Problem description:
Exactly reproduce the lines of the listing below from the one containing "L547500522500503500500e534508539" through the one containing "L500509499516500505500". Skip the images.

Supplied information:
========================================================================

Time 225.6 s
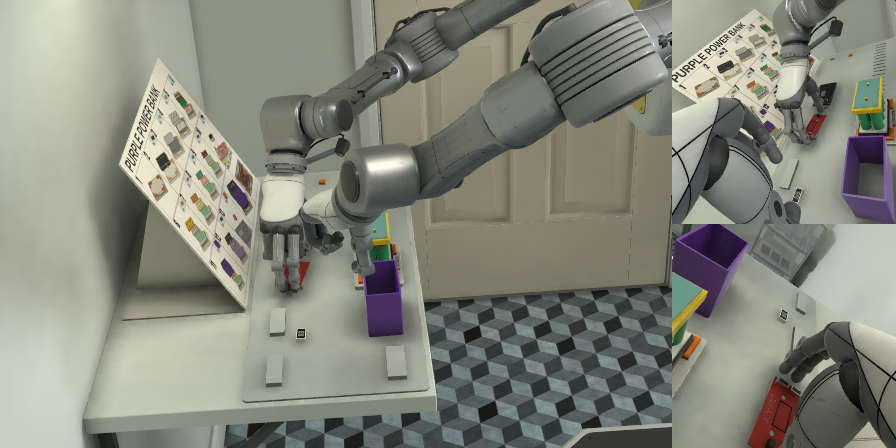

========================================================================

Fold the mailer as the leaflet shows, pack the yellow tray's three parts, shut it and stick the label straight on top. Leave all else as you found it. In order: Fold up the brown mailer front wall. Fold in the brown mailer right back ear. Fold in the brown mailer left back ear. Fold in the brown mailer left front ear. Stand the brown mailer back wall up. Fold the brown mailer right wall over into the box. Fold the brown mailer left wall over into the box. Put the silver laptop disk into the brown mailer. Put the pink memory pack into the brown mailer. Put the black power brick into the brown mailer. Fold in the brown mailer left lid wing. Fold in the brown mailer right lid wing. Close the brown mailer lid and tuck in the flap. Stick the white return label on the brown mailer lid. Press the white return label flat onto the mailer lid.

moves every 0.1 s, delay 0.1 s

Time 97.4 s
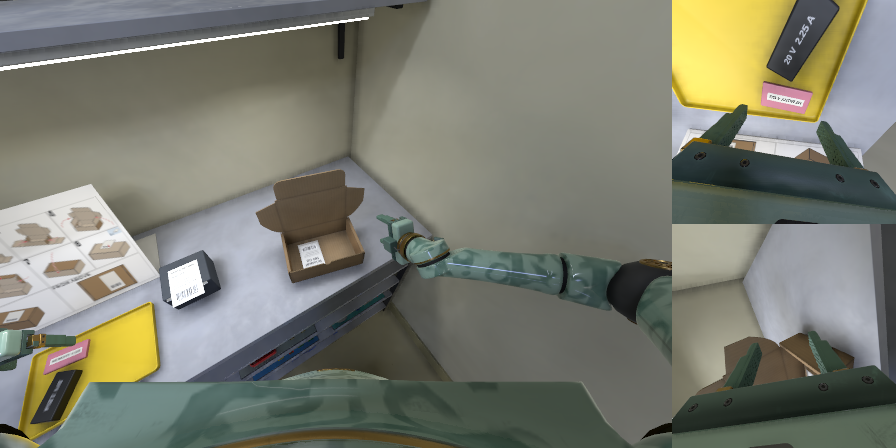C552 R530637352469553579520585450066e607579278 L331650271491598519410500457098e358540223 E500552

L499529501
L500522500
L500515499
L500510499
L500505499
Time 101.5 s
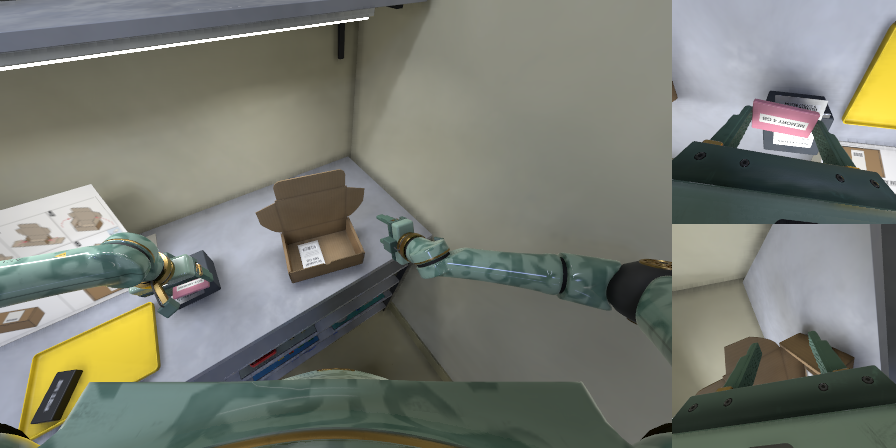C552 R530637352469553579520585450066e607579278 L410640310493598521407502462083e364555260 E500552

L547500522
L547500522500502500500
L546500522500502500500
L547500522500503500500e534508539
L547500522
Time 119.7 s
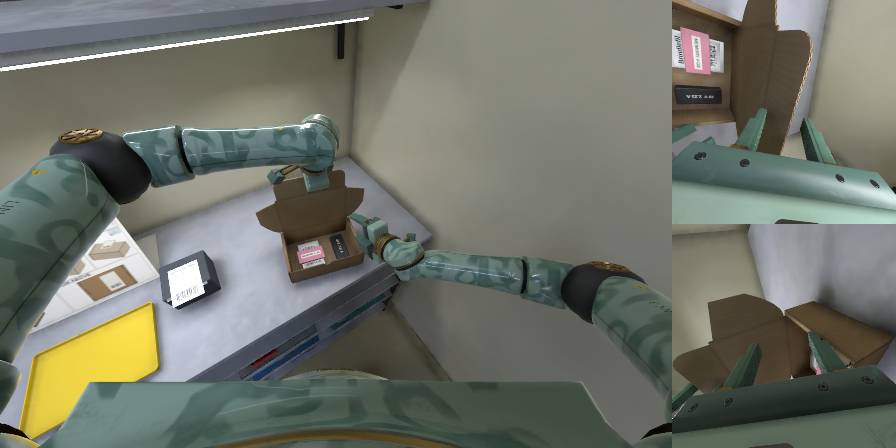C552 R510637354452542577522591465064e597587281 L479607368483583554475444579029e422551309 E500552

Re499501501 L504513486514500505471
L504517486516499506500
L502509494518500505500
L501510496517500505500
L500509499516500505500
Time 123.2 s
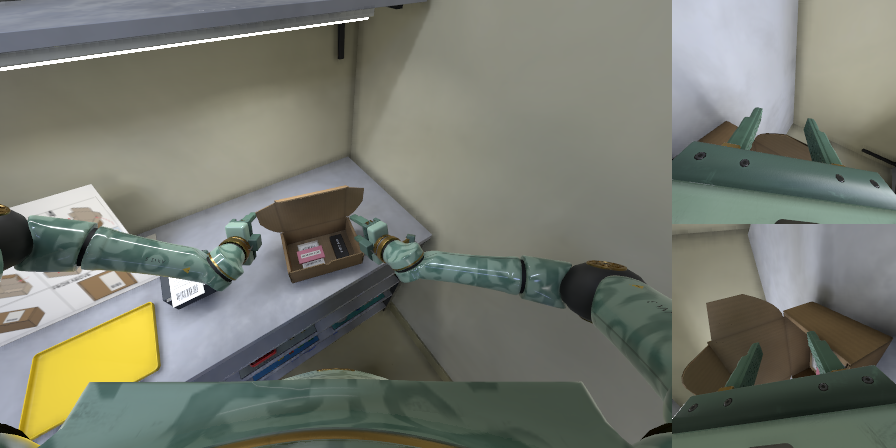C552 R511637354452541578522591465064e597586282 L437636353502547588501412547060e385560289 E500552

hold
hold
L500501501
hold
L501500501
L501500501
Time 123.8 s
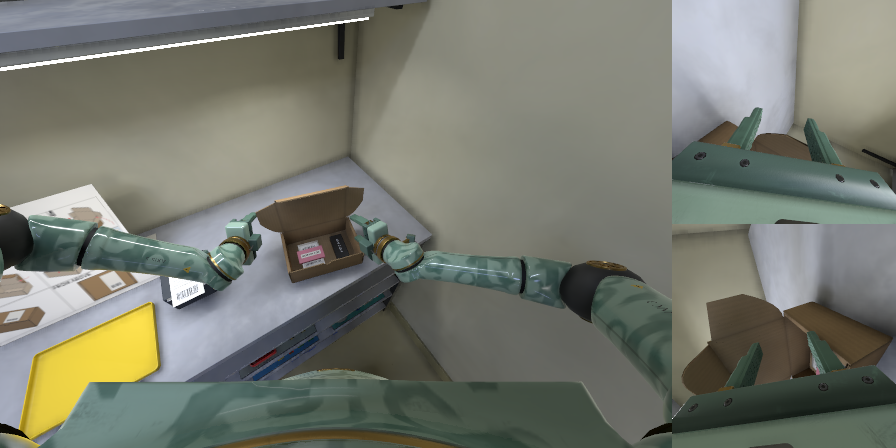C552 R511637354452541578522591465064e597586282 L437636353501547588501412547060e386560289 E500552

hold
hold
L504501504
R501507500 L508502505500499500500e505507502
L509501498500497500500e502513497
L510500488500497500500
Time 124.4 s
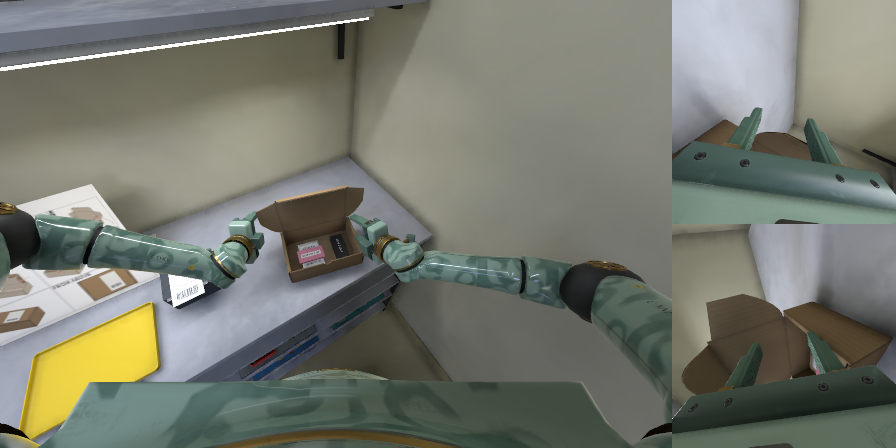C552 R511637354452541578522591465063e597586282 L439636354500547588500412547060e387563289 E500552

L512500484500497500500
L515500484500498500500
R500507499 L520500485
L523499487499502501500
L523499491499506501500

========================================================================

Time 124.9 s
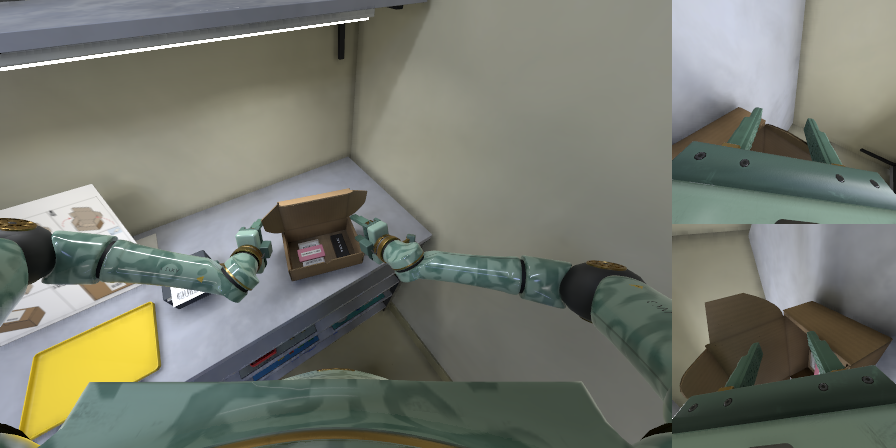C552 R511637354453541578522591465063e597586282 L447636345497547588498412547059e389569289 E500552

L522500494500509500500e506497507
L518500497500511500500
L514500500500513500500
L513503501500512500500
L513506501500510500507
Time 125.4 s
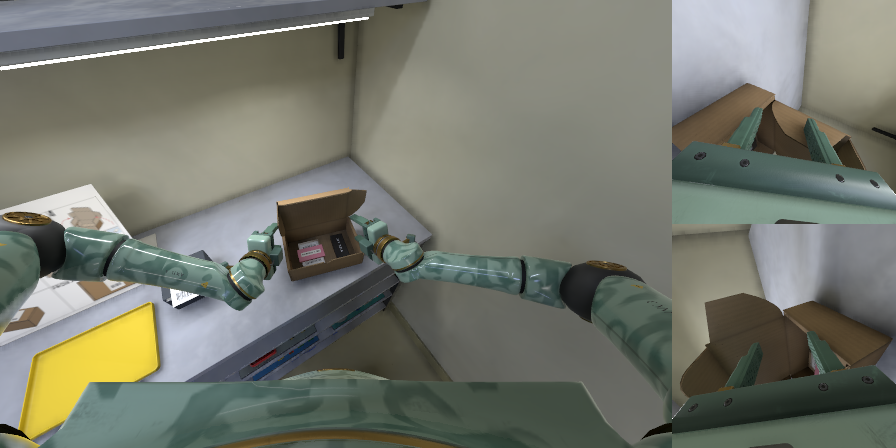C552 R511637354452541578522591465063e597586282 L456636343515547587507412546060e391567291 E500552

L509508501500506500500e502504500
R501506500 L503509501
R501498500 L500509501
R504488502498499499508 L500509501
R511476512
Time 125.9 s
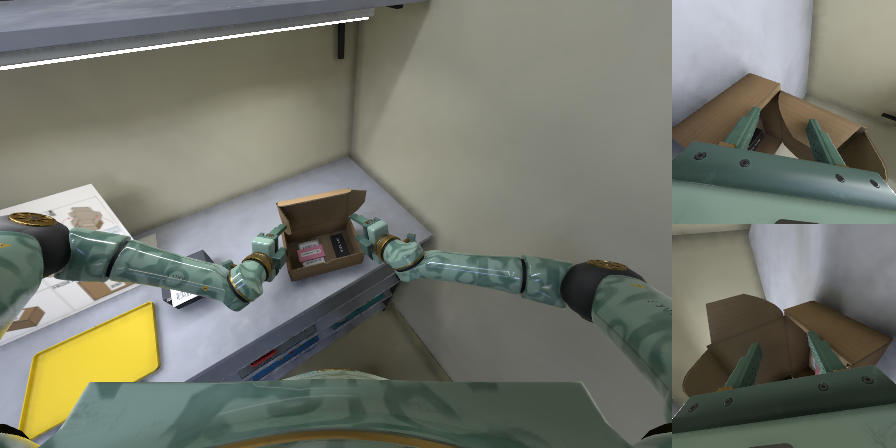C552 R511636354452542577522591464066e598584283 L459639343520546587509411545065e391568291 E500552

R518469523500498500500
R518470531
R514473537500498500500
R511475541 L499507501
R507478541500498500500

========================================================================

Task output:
L547500522500503500500e534508539
L547500522
Time 119.7 s
C552 R510637354452542577522591465064e597587281 L479607368483583554475444579029e422551309 E500552

Re499501501 L504513486514500505471
L504517486516499506500
L502509494518500505500
L501510496517500505500
L500509499516500505500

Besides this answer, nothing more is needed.